Vor dem Beginn von Modellprojekten muss demnach gewährleistet sein, dass Schulen und Kindertagesstätten prioritär unter Sicherheitsmaßnahmen stabil geöffnet sind.
Modellprojekte dürfen laut Vorschlag
erst begonnen werden, wenn die Logistik der Schnelltestungen, der digitalen Dokumentation und Datenübermittlung sowie der danach notwendigen zeitnahen Pcrbestätigung etabliert sind.
Modellprojekte sollten regional und zeitlich begrenzt sein und nicht mehr als zehn Prozent der deutschen Bevölkerung betreffen.
Modellprojekte sollten jeweils klar definierte zusammenhängende Lebensbereiche betreffen. Idealerweise sollen zusätzliche Bereiche nach Analyse der aktuellen Infektionsdynamik schrittweise geöffnet werden. In jedem Fall müssten Art und Zeitpunkt der Öffnung genau dokumentiert werden.
Öffnungen von Bereichen innerhalb von Modellprojekten sollten stabil für mindestens zwei Wochen beibehalten werden, bevor weitere Bereiche hinzugefügt werden, damit ihr Effekt evaluiert werden kann.

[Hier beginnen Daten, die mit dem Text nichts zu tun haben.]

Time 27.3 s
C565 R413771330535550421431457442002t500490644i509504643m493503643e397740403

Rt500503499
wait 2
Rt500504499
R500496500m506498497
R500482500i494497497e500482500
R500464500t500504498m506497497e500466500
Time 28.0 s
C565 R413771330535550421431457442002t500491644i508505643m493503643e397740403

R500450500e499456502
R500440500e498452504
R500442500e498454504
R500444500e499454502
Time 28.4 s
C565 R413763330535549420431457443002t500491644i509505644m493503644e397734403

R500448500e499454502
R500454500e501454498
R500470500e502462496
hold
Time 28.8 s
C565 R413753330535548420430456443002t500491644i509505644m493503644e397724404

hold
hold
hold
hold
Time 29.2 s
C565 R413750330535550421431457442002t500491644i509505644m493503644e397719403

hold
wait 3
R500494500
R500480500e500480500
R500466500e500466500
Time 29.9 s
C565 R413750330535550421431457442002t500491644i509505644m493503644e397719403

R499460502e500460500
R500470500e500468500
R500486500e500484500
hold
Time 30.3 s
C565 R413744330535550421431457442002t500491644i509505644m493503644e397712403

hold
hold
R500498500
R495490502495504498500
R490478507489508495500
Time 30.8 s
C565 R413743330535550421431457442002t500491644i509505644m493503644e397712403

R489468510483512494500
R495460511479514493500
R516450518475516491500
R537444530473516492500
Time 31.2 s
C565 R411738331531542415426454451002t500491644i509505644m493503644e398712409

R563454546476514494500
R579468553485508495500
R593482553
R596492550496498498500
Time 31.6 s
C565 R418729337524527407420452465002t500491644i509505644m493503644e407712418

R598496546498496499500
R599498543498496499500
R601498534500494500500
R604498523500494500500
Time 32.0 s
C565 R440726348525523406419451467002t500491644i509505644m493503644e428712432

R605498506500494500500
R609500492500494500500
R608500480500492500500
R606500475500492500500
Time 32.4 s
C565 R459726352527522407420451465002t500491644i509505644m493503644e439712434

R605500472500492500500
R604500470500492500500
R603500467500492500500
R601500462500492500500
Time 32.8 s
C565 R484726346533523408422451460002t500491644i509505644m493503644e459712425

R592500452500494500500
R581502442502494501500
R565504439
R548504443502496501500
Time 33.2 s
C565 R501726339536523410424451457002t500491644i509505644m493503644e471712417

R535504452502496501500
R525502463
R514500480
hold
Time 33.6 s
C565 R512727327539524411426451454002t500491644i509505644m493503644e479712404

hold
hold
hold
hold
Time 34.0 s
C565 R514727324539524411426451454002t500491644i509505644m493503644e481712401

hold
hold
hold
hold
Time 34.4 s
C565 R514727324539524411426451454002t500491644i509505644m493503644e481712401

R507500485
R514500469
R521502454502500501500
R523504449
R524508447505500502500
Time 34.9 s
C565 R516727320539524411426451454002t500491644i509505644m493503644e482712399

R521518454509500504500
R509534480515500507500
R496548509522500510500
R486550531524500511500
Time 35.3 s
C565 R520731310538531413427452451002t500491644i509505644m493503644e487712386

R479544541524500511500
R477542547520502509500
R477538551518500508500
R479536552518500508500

Um Schlussfolgerungen auf Grundlage wissenschaftlicher Erkenntnisse zu ermöglichen, sollen diese Bedingungen erfüllt werden:
Um die valide wissenschaftliche Evaluation zu ermöglichen, empfehlen die Wissenschaftler, bestimmte Parameter systematisch zu erfassen und zur Verfügung zu stellen. Die Modellprojekte müssten den Anforderungen der Ethik und des Datenschutzes genügen.
Um eine (digitale) Abfrage und Übermittlung personenbezogener und geokodierter Parameter für wissenschaftliche Zwecke zu nutzen, solle notfalls auf eine freiwillige Einwilligung von getesteten Personen gesetzt werden.
Die Daten sollten überregional zusammengeführt werden, beispielsweise beim Robert-koch-institut (RKI), bei bestehenden Konsortien oder bei den Fachgesellschaften, die das Konzept ausgearbeitet haben. Dadurch soll eine überregionale Vergleichbarkeit der Daten gewährleistet werden.
Es sollten in jedem Modellprojekt auch Daten von vergleichbaren Regionen, die keine entsprechenden Öffnungsschritte machen, erhoben werden für vergleichende wissenschaftliche Auswertungen.
Die Behörden der beteiligten Städte oder Regionen müssen sich bei der Auswertung und Koordination der Daten aus Sicht der medizinischen Gesellschaften mit Daten, Personal oder finanziellen Mitteln einbringen.